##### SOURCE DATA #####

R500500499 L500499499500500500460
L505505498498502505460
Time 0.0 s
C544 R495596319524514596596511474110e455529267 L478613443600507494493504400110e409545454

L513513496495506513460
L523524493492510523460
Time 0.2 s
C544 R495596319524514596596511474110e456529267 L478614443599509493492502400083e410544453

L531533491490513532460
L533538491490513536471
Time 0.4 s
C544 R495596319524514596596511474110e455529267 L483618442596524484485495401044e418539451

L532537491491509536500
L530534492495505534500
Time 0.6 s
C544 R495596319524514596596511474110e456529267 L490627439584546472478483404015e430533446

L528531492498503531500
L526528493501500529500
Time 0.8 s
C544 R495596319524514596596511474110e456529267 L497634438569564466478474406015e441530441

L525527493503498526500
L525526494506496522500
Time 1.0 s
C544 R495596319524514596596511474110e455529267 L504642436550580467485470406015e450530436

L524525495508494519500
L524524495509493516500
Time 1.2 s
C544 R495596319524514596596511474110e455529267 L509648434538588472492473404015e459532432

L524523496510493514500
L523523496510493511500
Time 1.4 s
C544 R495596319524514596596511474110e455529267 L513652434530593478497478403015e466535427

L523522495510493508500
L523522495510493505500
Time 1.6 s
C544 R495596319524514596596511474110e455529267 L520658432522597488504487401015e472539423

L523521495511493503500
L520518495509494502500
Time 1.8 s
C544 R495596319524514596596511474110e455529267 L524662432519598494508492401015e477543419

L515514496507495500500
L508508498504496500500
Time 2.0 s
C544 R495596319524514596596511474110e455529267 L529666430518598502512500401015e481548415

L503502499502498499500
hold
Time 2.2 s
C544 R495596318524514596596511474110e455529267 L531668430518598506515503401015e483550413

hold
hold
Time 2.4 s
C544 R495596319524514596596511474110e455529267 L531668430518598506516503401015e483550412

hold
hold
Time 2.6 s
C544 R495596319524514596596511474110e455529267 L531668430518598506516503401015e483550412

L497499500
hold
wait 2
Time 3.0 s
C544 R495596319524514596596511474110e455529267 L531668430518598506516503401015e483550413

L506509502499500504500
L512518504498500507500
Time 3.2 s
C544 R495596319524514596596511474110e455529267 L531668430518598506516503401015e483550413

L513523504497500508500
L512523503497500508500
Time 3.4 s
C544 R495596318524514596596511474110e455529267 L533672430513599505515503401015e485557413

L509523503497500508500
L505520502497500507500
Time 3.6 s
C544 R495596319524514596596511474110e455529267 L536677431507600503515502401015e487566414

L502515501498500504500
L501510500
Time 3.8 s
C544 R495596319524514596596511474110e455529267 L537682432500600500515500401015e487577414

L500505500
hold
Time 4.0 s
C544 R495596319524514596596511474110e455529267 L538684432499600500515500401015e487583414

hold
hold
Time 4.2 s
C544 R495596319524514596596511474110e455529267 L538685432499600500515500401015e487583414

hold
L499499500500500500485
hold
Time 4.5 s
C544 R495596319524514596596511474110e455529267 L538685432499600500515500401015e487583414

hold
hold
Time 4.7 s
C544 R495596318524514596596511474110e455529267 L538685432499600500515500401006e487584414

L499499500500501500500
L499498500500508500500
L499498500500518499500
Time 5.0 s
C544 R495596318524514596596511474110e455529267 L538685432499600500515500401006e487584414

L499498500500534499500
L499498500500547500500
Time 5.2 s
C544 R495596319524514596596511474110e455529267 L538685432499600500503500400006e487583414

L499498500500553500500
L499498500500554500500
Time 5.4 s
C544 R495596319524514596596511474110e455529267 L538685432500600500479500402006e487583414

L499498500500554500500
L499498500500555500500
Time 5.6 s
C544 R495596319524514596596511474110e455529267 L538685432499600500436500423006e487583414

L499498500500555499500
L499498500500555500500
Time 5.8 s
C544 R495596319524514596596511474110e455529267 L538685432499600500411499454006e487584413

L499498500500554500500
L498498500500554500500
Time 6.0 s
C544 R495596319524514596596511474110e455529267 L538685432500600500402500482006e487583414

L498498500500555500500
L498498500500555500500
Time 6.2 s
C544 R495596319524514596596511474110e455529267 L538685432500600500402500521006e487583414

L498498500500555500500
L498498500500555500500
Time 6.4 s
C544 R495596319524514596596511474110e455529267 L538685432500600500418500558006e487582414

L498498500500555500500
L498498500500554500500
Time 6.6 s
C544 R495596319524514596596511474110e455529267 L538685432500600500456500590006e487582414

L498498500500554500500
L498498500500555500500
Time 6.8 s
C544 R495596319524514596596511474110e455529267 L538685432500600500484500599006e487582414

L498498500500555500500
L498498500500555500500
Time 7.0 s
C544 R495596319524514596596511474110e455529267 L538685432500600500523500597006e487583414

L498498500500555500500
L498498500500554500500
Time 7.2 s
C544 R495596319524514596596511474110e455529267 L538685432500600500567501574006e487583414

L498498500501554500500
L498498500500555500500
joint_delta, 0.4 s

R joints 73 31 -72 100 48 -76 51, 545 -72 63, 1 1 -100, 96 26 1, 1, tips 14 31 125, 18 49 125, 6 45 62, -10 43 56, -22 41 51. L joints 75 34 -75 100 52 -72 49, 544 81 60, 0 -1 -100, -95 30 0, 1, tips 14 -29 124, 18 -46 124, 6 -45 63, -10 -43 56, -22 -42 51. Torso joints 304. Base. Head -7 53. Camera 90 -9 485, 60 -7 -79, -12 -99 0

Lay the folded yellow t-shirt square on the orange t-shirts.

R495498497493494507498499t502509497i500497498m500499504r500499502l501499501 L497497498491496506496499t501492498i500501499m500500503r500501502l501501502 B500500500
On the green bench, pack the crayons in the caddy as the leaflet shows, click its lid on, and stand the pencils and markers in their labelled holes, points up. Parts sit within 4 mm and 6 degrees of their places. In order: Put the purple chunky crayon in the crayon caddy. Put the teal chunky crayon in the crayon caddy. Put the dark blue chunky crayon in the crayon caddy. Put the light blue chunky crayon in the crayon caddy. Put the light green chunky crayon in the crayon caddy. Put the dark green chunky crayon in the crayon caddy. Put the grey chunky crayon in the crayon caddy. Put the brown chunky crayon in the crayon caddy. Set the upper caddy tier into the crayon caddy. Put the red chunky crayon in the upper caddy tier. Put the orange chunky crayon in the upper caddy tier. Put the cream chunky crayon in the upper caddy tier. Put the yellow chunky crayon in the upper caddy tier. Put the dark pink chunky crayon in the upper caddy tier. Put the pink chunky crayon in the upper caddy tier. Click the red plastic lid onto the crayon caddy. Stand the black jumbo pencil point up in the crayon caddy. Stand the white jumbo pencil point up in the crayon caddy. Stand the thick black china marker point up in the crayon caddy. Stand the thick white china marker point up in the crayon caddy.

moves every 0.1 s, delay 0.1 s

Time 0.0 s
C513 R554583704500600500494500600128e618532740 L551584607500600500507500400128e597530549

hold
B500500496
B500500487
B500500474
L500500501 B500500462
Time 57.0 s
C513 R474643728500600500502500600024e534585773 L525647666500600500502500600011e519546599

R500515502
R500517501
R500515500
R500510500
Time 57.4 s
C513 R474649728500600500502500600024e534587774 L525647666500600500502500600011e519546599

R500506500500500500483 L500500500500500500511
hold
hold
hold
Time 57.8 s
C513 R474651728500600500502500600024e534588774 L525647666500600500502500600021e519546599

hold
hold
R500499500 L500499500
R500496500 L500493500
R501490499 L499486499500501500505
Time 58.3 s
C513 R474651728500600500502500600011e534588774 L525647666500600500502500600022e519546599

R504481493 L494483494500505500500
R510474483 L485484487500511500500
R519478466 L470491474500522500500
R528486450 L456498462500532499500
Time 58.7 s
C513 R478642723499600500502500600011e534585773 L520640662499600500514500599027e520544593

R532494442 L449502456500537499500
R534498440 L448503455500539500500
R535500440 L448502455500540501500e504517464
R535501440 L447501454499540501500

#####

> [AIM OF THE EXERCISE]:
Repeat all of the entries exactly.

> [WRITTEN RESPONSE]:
R500500499 L500499499500500500460
L505505498498502505460
Time 0.0 s
C544 R495596319524514596596511474110e455529267 L478613443600507494493504400110e409545454

L513513496495506513460
L523524493492510523460
Time 0.2 s
C544 R495596319524514596596511474110e456529267 L478614443599509493492502400083e410544453

L531533491490513532460
L533538491490513536471
Time 0.4 s
C544 R495596319524514596596511474110e455529267 L483618442596524484485495401044e418539451

L532537491491509536500
L530534492495505534500
Time 0.6 s
C544 R495596319524514596596511474110e456529267 L490627439584546472478483404015e430533446

L528531492498503531500
L526528493501500529500
Time 0.8 s
C544 R495596319524514596596511474110e456529267 L497634438569564466478474406015e441530441

L525527493503498526500
L525526494506496522500
Time 1.0 s
C544 R495596319524514596596511474110e455529267 L504642436550580467485470406015e450530436

L524525495508494519500
L524524495509493516500
Time 1.2 s
C544 R495596319524514596596511474110e455529267 L509648434538588472492473404015e459532432

L524523496510493514500
L523523496510493511500
Time 1.4 s
C544 R495596319524514596596511474110e455529267 L513652434530593478497478403015e466535427

L523522495510493508500
L523522495510493505500
Time 1.6 s
C544 R495596319524514596596511474110e455529267 L520658432522597488504487401015e472539423

L523521495511493503500
L520518495509494502500
Time 1.8 s
C544 R495596319524514596596511474110e455529267 L524662432519598494508492401015e477543419

L515514496507495500500
L508508498504496500500
Time 2.0 s
C544 R495596319524514596596511474110e455529267 L529666430518598502512500401015e481548415

L503502499502498499500
hold
Time 2.2 s
C544 R495596318524514596596511474110e455529267 L531668430518598506515503401015e483550413

hold
hold
Time 2.4 s
C544 R495596319524514596596511474110e455529267 L531668430518598506516503401015e483550412

hold
hold
Time 2.6 s
C544 R495596319524514596596511474110e455529267 L531668430518598506516503401015e483550412

L497499500
hold
wait 2
Time 3.0 s
C544 R495596319524514596596511474110e455529267 L531668430518598506516503401015e483550413

L506509502499500504500
L512518504498500507500
Time 3.2 s
C544 R495596319524514596596511474110e455529267 L531668430518598506516503401015e483550413

L513523504497500508500
L512523503497500508500
Time 3.4 s
C544 R495596318524514596596511474110e455529267 L533672430513599505515503401015e485557413

L509523503497500508500
L505520502497500507500
Time 3.6 s
C544 R495596319524514596596511474110e455529267 L536677431507600503515502401015e487566414

L502515501498500504500
L501510500
Time 3.8 s
C544 R495596319524514596596511474110e455529267 L537682432500600500515500401015e487577414

L500505500
hold
Time 4.0 s
C544 R495596319524514596596511474110e455529267 L538684432499600500515500401015e487583414

hold
hold
Time 4.2 s
C544 R495596319524514596596511474110e455529267 L538685432499600500515500401015e487583414

hold
L499499500500500500485
hold
Time 4.5 s
C544 R495596319524514596596511474110e455529267 L538685432499600500515500401015e487583414

hold
hold
Time 4.7 s
C544 R495596318524514596596511474110e455529267 L538685432499600500515500401006e487584414

L499499500500501500500
L499498500500508500500
L499498500500518499500
Time 5.0 s
C544 R495596318524514596596511474110e455529267 L538685432499600500515500401006e487584414

L499498500500534499500
L499498500500547500500
Time 5.2 s
C544 R495596319524514596596511474110e455529267 L538685432499600500503500400006e487583414

L499498500500553500500
L499498500500554500500
Time 5.4 s
C544 R495596319524514596596511474110e455529267 L538685432500600500479500402006e487583414

L499498500500554500500
L499498500500555500500
Time 5.6 s
C544 R495596319524514596596511474110e455529267 L538685432499600500436500423006e487583414

L499498500500555499500
L499498500500555500500
Time 5.8 s
C544 R495596319524514596596511474110e455529267 L538685432499600500411499454006e487584413

L499498500500554500500
L498498500500554500500
Time 6.0 s
C544 R495596319524514596596511474110e455529267 L538685432500600500402500482006e487583414

L498498500500555500500
L498498500500555500500
Time 6.2 s
C544 R495596319524514596596511474110e455529267 L538685432500600500402500521006e487583414

L498498500500555500500
L498498500500555500500
Time 6.4 s
C544 R495596319524514596596511474110e455529267 L538685432500600500418500558006e487582414

L498498500500555500500
L498498500500554500500
Time 6.6 s
C544 R495596319524514596596511474110e455529267 L538685432500600500456500590006e487582414

L498498500500554500500
L498498500500555500500
Time 6.8 s
C544 R495596319524514596596511474110e455529267 L538685432500600500484500599006e487582414

L498498500500555500500
L498498500500555500500
Time 7.0 s
C544 R495596319524514596596511474110e455529267 L538685432500600500523500597006e487583414

L498498500500555500500
L498498500500554500500
Time 7.2 s
C544 R495596319524514596596511474110e455529267 L538685432500600500567501574006e487583414

L498498500501554500500
L498498500500555500500
joint_delta, 0.4 s

R joints 73 31 -72 100 48 -76 51, 545 -72 63, 1 1 -100, 96 26 1, 1, tips 14 31 125, 18 49 125, 6 45 62, -10 43 56, -22 41 51. L joints 75 34 -75 100 52 -72 49, 544 81 60, 0 -1 -100, -95 30 0, 1, tips 14 -29 124, 18 -46 124, 6 -45 63, -10 -43 56, -22 -42 51. Torso joints 304. Base. Head -7 53. Camera 90 -9 485, 60 -7 -79, -12 -99 0

Lay the folded yellow t-shirt square on the orange t-shirts.

R495498497493494507498499t502509497i500497498m500499504r500499502l501499501 L497497498491496506496499t501492498i500501499m500500503r500501502l501501502 B500500500
On the green bench, pack the crayons in the caddy as the leaflet shows, click its lid on, and stand the pencils and markers in their labelled holes, points up. Parts sit within 4 mm and 6 degrees of their places. In order: Put the purple chunky crayon in the crayon caddy. Put the teal chunky crayon in the crayon caddy. Put the dark blue chunky crayon in the crayon caddy. Put the light blue chunky crayon in the crayon caddy. Put the light green chunky crayon in the crayon caddy. Put the dark green chunky crayon in the crayon caddy. Put the grey chunky crayon in the crayon caddy. Put the brown chunky crayon in the crayon caddy. Set the upper caddy tier into the crayon caddy. Put the red chunky crayon in the upper caddy tier. Put the orange chunky crayon in the upper caddy tier. Put the cream chunky crayon in the upper caddy tier. Put the yellow chunky crayon in the upper caddy tier. Put the dark pink chunky crayon in the upper caddy tier. Put the pink chunky crayon in the upper caddy tier. Click the red plastic lid onto the crayon caddy. Stand the black jumbo pencil point up in the crayon caddy. Stand the white jumbo pencil point up in the crayon caddy. Stand the thick black china marker point up in the crayon caddy. Stand the thick white china marker point up in the crayon caddy.

moves every 0.1 s, delay 0.1 s

Time 0.0 s
C513 R554583704500600500494500600128e618532740 L551584607500600500507500400128e597530549

hold
B500500496
B500500487
B500500474
L500500501 B500500462
Time 57.0 s
C513 R474643728500600500502500600024e534585773 L525647666500600500502500600011e519546599

R500515502
R500517501
R500515500
R500510500
Time 57.4 s
C513 R474649728500600500502500600024e534587774 L525647666500600500502500600011e519546599

R500506500500500500483 L500500500500500500511
hold
hold
hold
Time 57.8 s
C513 R474651728500600500502500600024e534588774 L525647666500600500502500600021e519546599

hold
hold
R500499500 L500499500
R500496500 L500493500
R501490499 L499486499500501500505
Time 58.3 s
C513 R474651728500600500502500600011e534588774 L525647666500600500502500600022e519546599

R504481493 L494483494500505500500
R510474483 L485484487500511500500
R519478466 L470491474500522500500
R528486450 L456498462500532499500
Time 58.7 s
C513 R478642723499600500502500600011e534585773 L520640662499600500514500599027e520544593

R532494442 L449502456500537499500
R534498440 L448503455500539500500
R535500440 L448502455500540501500e504517464
R535501440 L447501454499540501500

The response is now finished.